The environmentalists argued that BLM should have imposed a moratorium on logging, road construction, and land exchanges while the ecosystem management strategy was being prepared and an environmental impact statement under NEPA was being done, in order to preserve possible alternatives that might be identified in the EIS. Based on the recommendations of a magistrate judge, Chief Judge Michael R. Hogan of the U.S. District Court in Oregon dismissed the environmentalists' case. The environmentalists appealed but the Ninth Circuit affirmed Hogan's dismissal.
The crux of the environmentalists' argument was that BLM's decision not to institute a moratorium constituted a final agency action under the Administrative Procedures Act, thus creating a "challengeable" action under NEPA. Writing for a three-judge panel, Judge Arthur Alarcon concluded that this argument did not hold water. The environmentalists, Alarcon wrote, "cannot point to a deliberate decision by BLM to act or not to take action. Therefore, the district court did not err in finding that BLM's failure to implement a moratorium was not a final agency action."

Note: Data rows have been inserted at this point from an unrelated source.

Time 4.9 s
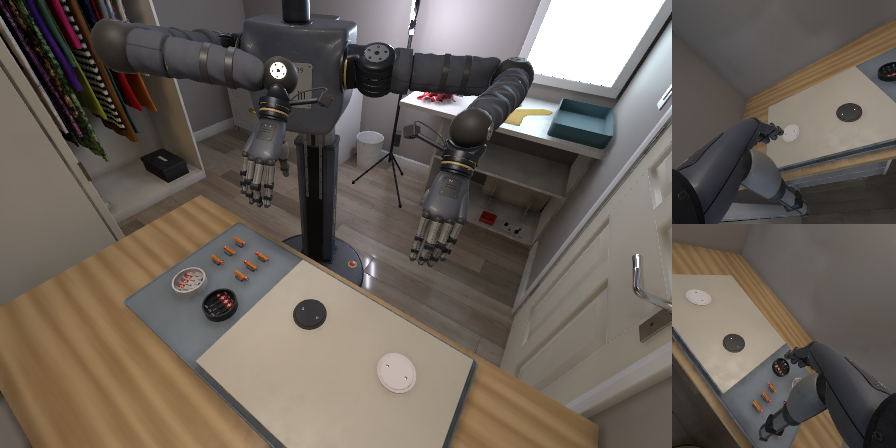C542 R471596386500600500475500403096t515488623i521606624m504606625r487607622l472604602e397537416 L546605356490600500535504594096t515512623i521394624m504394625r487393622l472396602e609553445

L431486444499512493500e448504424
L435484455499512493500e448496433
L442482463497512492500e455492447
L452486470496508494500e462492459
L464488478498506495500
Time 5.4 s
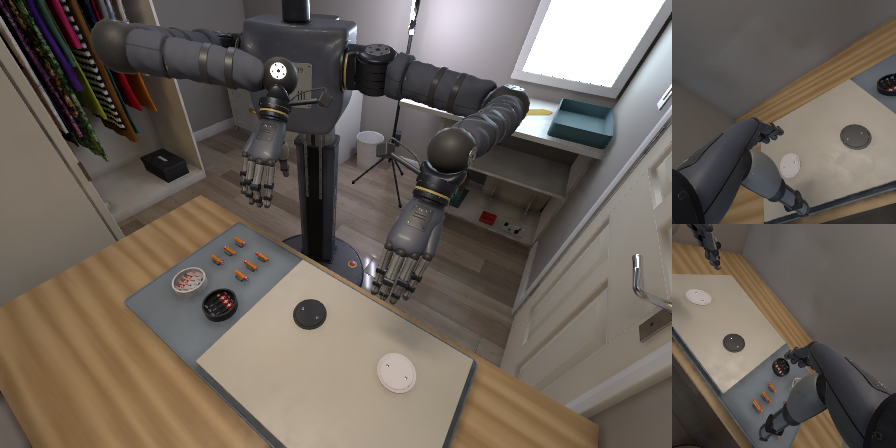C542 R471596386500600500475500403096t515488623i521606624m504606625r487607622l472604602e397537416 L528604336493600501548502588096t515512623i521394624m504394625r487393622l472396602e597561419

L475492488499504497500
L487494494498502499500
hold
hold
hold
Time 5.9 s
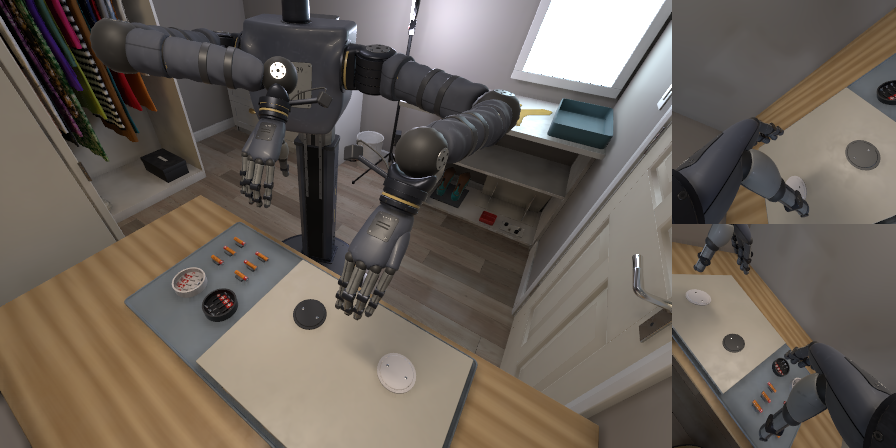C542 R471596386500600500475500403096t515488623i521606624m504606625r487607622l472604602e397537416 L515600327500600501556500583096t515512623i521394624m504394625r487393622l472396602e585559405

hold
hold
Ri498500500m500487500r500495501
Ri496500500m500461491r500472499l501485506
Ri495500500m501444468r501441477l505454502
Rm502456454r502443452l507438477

The environmentalists also argued that it could file a lawsuit because BLM had failed to take required action under both NEPA and the Federal Land Policy Management Act. But the court again rejected this argument.
"The Eastside EIS will likely result in new data requiring at least an evaluation of the current RMPs (Resource Management Plans)," Alarcon wrote. "NEPA provides no guidance, however, as to the status of the existing plans. In this case, because the Eastside EIS will likely lead to some revisions of current RMPs, it is reasonable to conclude that the RMPs are existing program statements for the purposes of NEPA. The fact that revisions of other RMPs are not necessarily current does not change this result." Therefore, he concluded, the environmentalists have "failed to point to any clear statutory action for purposes of the Administrative Procedures Act." And, he added, the environmentalists had "not identified a clear duty under NEPA or FLPMA with which BLM must comply." Therefore, he said, no "challengeable action" had been taken.

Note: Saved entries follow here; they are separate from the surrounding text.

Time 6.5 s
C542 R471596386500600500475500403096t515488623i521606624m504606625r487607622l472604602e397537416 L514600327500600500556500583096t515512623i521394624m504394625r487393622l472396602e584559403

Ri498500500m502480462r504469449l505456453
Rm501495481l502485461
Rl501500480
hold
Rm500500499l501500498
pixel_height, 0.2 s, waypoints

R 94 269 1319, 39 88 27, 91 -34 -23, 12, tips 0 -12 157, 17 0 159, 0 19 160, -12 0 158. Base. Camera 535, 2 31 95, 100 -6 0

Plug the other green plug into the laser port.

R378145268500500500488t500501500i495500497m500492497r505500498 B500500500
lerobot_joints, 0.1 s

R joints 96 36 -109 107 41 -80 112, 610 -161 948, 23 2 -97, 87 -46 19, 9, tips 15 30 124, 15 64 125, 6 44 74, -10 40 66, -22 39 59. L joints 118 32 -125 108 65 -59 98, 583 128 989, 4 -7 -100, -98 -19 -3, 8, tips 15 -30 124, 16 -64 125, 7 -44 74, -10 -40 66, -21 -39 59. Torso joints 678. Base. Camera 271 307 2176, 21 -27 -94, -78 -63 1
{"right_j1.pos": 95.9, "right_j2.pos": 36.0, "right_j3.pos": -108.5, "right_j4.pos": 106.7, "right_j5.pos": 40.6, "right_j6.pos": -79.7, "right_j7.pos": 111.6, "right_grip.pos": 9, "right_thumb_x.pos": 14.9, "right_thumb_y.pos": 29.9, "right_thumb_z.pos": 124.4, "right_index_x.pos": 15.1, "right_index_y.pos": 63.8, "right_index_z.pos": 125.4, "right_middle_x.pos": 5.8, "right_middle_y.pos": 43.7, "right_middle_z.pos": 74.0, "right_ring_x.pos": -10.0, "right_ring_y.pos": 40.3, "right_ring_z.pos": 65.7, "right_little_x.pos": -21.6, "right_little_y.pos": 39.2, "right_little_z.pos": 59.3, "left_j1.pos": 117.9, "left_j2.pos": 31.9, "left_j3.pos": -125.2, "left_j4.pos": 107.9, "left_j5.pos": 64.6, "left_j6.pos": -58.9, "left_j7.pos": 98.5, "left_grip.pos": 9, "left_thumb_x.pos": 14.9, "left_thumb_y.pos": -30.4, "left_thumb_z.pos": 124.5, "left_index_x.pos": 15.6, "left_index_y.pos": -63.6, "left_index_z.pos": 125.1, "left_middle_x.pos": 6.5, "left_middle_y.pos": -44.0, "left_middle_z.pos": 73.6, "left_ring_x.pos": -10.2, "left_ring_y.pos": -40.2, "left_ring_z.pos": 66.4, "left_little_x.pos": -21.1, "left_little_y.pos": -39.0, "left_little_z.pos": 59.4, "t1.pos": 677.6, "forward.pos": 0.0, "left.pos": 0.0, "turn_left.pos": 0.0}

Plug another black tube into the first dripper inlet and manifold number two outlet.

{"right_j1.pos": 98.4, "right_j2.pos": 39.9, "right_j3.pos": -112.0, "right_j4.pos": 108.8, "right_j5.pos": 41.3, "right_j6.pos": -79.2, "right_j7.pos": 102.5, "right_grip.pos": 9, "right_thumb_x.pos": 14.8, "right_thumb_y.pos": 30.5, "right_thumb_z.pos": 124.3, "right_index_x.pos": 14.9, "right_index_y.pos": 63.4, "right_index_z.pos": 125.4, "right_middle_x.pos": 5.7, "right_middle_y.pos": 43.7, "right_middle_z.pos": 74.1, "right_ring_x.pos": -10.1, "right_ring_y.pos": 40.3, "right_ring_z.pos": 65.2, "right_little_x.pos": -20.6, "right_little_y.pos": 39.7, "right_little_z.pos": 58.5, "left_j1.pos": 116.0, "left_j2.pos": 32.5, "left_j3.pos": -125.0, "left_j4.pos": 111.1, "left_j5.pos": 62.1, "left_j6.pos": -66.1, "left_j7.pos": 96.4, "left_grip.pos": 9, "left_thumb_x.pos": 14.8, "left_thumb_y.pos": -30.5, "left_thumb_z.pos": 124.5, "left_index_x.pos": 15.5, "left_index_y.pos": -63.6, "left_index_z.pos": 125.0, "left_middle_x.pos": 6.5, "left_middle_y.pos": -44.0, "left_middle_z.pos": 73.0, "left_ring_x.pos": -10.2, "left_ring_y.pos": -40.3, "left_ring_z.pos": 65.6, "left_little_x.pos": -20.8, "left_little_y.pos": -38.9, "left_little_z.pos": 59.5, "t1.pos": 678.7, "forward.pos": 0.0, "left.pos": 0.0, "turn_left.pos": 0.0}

Kettle Range Conservation Group v. Bureau of Land Management, No. 98-35516, 98 Daily Journal D.A.R. 7855 (issued July 20, 1998).
For Kettle Range: Marianne Dugan, Western Environmental Law Center, Portland.
For BLM: James R. Shively, Assistant U.S. Attorney, Spokane.
For Clearwater Land Exchange: Paul A. Turcke, Moore & McFadden, Boise.
ONRC Action v. BLM, No. 97-35467, 98 Daily Journal D.A.R. 8125 (issued July 30, 1998).
For ONRC Action: Marianne Dugan, Western Environmental Law Center, Eugene.
For BLM: Ellen J. Durkee, U.S. Department of Justice, Washgton, D.C.
For Clearwater Land Exchange: Paul A. Turcke, Moore & McFadden, Boise.